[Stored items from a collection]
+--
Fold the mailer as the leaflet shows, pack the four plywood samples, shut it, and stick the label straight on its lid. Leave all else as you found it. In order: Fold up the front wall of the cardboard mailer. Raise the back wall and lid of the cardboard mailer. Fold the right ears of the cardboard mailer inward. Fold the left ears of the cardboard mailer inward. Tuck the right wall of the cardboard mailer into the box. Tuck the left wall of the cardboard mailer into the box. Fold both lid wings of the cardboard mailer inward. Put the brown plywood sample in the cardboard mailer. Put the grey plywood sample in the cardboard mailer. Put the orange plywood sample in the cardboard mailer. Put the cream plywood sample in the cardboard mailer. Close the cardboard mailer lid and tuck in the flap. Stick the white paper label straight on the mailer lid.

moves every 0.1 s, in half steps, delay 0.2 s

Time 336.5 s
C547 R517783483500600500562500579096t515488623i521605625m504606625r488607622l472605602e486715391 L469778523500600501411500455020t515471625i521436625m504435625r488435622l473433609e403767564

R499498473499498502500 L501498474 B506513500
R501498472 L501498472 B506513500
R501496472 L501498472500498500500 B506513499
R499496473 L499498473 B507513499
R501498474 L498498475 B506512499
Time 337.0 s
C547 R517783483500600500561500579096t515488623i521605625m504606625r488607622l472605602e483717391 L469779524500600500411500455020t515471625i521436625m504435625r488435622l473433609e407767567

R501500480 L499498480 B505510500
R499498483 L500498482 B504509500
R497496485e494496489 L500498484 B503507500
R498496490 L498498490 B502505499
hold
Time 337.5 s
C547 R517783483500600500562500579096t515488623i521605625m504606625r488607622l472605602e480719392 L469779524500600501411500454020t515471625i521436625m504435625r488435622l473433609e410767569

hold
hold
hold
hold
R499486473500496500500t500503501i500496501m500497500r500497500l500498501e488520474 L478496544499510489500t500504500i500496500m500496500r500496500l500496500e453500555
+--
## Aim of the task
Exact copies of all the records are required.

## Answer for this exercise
Fold the mailer as the leaflet shows, pack the four plywood samples, shut it, and stick the label straight on its lid. Leave all else as you found it. In order: Fold up the front wall of the cardboard mailer. Raise the back wall and lid of the cardboard mailer. Fold the right ears of the cardboard mailer inward. Fold the left ears of the cardboard mailer inward. Tuck the right wall of the cardboard mailer into the box. Tuck the left wall of the cardboard mailer into the box. Fold both lid wings of the cardboard mailer inward. Put the brown plywood sample in the cardboard mailer. Put the grey plywood sample in the cardboard mailer. Put the orange plywood sample in the cardboard mailer. Put the cream plywood sample in the cardboard mailer. Close the cardboard mailer lid and tuck in the flap. Stick the white paper label straight on the mailer lid.

moves every 0.1 s, in half steps, delay 0.2 s

Time 336.5 s
C547 R517783483500600500562500579096t515488623i521605625m504606625r488607622l472605602e486715391 L469778523500600501411500455020t515471625i521436625m504435625r488435622l473433609e403767564

R499498473499498502500 L501498474 B506513500
R501498472 L501498472 B506513500
R501496472 L501498472500498500500 B506513499
R499496473 L499498473 B507513499
R501498474 L498498475 B506512499
Time 337.0 s
C547 R517783483500600500561500579096t515488623i521605625m504606625r488607622l472605602e483717391 L469779524500600500411500455020t515471625i521436625m504435625r488435622l473433609e407767567

R501500480 L499498480 B505510500
R499498483 L500498482 B504509500
R497496485e494496489 L500498484 B503507500
R498496490 L498498490 B502505499
hold
Time 337.5 s
C547 R517783483500600500562500579096t515488623i521605625m504606625r488607622l472605602e480719392 L469779524500600501411500454020t515471625i521436625m504435625r488435622l473433609e410767569

hold
hold
hold
hold
R499486473500496500500t500503501i500496501m500497500r500497500l500498501e488520474 L478496544499510489500t500504500i500496500m500496500r500496500l500496500e453500555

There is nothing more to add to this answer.